Towards Competition in International Satellite Services

Endnotes

  1. Demand from end users appears to be driving satellite technology toward the provision of services directly to end users (e.g. direct to home (DTH) television broadcasts) rather than the historical emphasis on network connectivity through large earth stations.


  2. Whether rights to use GEO slots should be a consideration in the restructuring debate depends, inter alia, on the level of scale economies in operating a global satellite network. If the minimum efficient scale were 25 satellites, then a case could be made for letting INTELSAT retain its slots, and for regulating it as a natural monopoly. However, if the minimum efficient scale were four or even eight, then a better regime might be divestiture of excess satellites and slots to promote competition among multiple providers. The fact that private satellite systems are proposing to operate global systems with far fewer satellites strongly suggests that scale economies may not be very significant.

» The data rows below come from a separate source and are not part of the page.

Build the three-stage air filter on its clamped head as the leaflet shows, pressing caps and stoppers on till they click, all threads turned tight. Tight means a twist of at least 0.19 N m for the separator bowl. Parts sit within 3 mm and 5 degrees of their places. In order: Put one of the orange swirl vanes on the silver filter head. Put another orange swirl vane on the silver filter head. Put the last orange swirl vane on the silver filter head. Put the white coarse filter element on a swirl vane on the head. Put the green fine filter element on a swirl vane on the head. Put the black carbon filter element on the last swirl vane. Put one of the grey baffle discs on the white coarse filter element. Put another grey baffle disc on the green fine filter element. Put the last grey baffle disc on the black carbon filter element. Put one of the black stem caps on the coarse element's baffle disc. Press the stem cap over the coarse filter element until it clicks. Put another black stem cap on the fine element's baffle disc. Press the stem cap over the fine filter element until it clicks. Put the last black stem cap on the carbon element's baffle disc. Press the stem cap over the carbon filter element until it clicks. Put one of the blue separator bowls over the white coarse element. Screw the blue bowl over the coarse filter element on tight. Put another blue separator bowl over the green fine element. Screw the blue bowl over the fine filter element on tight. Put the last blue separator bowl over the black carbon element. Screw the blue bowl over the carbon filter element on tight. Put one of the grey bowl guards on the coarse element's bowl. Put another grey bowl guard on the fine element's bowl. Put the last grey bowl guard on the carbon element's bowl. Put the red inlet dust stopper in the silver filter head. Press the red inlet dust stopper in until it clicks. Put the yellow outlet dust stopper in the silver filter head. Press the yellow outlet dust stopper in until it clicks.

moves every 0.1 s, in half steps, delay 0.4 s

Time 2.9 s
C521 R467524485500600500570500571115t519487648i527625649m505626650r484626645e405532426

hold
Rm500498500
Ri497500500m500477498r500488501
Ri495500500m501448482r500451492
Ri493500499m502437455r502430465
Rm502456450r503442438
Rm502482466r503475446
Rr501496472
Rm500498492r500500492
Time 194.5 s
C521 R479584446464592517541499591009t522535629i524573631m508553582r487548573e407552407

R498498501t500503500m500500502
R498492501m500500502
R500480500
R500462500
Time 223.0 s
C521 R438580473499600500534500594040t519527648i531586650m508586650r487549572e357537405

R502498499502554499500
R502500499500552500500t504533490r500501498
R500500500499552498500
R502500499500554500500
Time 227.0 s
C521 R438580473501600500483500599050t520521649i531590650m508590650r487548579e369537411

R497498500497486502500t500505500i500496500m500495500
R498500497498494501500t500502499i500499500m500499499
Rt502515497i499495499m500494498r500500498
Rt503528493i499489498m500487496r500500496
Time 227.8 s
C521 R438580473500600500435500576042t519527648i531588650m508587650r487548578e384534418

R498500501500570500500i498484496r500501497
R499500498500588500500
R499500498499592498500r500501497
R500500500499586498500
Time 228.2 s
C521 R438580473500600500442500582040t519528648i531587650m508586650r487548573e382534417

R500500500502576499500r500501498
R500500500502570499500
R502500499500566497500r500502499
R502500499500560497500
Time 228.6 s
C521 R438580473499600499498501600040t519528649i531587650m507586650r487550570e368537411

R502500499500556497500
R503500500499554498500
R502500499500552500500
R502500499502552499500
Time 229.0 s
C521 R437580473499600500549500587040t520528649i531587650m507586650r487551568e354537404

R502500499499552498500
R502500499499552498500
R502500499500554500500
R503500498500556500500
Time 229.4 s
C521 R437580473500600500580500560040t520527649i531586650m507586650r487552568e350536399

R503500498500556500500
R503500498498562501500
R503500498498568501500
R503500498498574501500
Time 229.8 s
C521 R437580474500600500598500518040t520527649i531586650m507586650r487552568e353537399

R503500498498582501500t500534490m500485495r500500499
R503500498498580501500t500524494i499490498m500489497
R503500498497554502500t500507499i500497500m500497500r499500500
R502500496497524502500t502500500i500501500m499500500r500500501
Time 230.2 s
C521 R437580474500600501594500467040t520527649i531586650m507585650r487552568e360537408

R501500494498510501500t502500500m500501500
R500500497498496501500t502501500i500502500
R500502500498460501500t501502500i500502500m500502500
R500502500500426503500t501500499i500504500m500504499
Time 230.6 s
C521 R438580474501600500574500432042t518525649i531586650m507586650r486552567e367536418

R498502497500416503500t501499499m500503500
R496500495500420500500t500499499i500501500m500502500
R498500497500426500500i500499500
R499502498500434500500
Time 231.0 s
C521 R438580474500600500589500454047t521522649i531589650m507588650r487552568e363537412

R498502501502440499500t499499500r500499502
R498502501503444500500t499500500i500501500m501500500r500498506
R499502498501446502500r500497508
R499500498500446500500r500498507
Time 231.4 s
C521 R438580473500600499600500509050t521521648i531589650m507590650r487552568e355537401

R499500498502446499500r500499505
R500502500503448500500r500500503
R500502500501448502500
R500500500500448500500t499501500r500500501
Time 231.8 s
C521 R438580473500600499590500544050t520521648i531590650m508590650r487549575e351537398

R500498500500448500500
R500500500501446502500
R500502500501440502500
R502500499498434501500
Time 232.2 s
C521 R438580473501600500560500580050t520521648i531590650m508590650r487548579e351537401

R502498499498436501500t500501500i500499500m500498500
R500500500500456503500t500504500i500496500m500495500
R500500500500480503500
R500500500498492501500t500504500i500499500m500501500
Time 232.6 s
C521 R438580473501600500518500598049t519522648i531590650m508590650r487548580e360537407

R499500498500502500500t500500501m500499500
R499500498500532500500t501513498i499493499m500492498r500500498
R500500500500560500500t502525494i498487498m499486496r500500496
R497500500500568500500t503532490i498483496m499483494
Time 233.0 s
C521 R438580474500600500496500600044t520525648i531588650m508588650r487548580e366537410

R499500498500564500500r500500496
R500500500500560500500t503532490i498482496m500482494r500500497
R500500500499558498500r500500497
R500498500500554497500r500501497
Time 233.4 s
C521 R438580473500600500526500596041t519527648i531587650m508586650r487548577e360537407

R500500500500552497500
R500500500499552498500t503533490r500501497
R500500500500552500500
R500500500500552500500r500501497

    A different type of "scale economy" might arise from the need to coordinate positioning in GEO orbit, coordination that may be smoother within an existing system than among different heterogeneous systems. This issue perhaps merits further investigation.


  3. Drawing an analogy from the U.S. telephone industry, when the integrated telephone monopolist AT&T was broken up into a long distance provider and seven regional local-service Bell companies, competition became the vehicle of choice for keeping prices low in long distance service. To guard against Bells abusing their market power and charging excessive interconnection rates, the FCC regulates these rates. An important difference in the world arena is that there is no global regulator (nor would we advocate one), and individual countries may be tempted to charge excessive access fees (if they act in their national rather than global interest). Such excessive fees could harm foreign countries in two ways: by reducing the profit that foreign telecom suppliers might have earned, and by increasing the cost of global interconnection, thereby injuring also foreign consumers.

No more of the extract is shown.